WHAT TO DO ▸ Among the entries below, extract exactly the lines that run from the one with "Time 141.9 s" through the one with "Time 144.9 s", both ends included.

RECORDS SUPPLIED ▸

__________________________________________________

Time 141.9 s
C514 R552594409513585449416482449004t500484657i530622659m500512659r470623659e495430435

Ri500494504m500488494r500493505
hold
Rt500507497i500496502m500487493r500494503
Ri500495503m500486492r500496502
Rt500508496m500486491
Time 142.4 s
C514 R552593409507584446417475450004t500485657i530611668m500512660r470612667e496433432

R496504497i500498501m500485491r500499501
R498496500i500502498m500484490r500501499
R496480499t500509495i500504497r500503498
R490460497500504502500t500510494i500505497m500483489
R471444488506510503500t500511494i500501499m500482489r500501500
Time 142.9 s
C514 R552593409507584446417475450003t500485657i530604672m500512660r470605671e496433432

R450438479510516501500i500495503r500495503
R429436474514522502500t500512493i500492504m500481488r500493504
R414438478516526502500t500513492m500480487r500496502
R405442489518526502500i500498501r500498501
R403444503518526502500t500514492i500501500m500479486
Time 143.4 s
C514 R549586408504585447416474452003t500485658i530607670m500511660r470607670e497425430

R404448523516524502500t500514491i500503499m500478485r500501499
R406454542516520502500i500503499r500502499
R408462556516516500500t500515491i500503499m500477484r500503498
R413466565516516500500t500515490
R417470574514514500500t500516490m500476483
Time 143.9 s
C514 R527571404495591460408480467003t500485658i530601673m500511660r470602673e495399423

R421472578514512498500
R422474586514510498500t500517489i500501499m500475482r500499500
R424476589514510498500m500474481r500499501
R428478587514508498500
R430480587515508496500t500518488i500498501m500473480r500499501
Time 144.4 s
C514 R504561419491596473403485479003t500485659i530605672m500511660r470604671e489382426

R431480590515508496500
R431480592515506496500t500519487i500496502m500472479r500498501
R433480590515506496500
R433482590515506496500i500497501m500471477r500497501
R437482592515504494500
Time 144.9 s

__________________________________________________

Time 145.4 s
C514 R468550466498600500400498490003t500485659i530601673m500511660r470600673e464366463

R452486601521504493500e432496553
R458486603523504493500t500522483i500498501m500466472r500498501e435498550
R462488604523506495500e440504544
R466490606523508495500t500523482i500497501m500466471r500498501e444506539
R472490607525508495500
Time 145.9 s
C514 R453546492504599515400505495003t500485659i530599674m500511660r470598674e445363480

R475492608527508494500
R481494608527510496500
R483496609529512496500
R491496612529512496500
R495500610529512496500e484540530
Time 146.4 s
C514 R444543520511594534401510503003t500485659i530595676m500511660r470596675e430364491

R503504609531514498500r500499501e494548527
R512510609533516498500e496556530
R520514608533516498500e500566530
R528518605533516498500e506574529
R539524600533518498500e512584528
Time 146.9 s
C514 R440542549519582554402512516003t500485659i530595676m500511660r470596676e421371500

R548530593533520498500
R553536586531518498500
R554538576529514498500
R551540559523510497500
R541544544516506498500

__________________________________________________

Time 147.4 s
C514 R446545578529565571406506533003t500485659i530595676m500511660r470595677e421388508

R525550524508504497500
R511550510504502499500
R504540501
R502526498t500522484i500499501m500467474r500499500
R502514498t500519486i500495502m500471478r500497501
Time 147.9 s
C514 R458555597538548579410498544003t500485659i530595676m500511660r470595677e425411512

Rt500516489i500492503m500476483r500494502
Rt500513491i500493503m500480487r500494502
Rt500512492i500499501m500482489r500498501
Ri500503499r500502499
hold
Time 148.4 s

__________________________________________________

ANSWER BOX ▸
Time 141.9 s
C514 R552594409513585449416482449004t500484657i530622659m500512659r470623659e495430435

Ri500494504m500488494r500493505
hold
Rt500507497i500496502m500487493r500494503
Ri500495503m500486492r500496502
Rt500508496m500486491
Time 142.4 s
C514 R552593409507584446417475450004t500485657i530611668m500512660r470612667e496433432

R496504497i500498501m500485491r500499501
R498496500i500502498m500484490r500501499
R496480499t500509495i500504497r500503498
R490460497500504502500t500510494i500505497m500483489
R471444488506510503500t500511494i500501499m500482489r500501500
Time 142.9 s
C514 R552593409507584446417475450003t500485657i530604672m500512660r470605671e496433432

R450438479510516501500i500495503r500495503
R429436474514522502500t500512493i500492504m500481488r500493504
R414438478516526502500t500513492m500480487r500496502
R405442489518526502500i500498501r500498501
R403444503518526502500t500514492i500501500m500479486
Time 143.4 s
C514 R549586408504585447416474452003t500485658i530607670m500511660r470607670e497425430

R404448523516524502500t500514491i500503499m500478485r500501499
R406454542516520502500i500503499r500502499
R408462556516516500500t500515491i500503499m500477484r500503498
R413466565516516500500t500515490
R417470574514514500500t500516490m500476483
Time 143.9 s
C514 R527571404495591460408480467003t500485658i530601673m500511660r470602673e495399423

R421472578514512498500
R422474586514510498500t500517489i500501499m500475482r500499500
R424476589514510498500m500474481r500499501
R428478587514508498500
R430480587515508496500t500518488i500498501m500473480r500499501
Time 144.4 s
C514 R504561419491596473403485479003t500485659i530605672m500511660r470604671e489382426

R431480590515508496500
R431480592515506496500t500519487i500496502m500472479r500498501
R433480590515506496500
R433482590515506496500i500497501m500471477r500497501
R437482592515504494500
Time 144.9 s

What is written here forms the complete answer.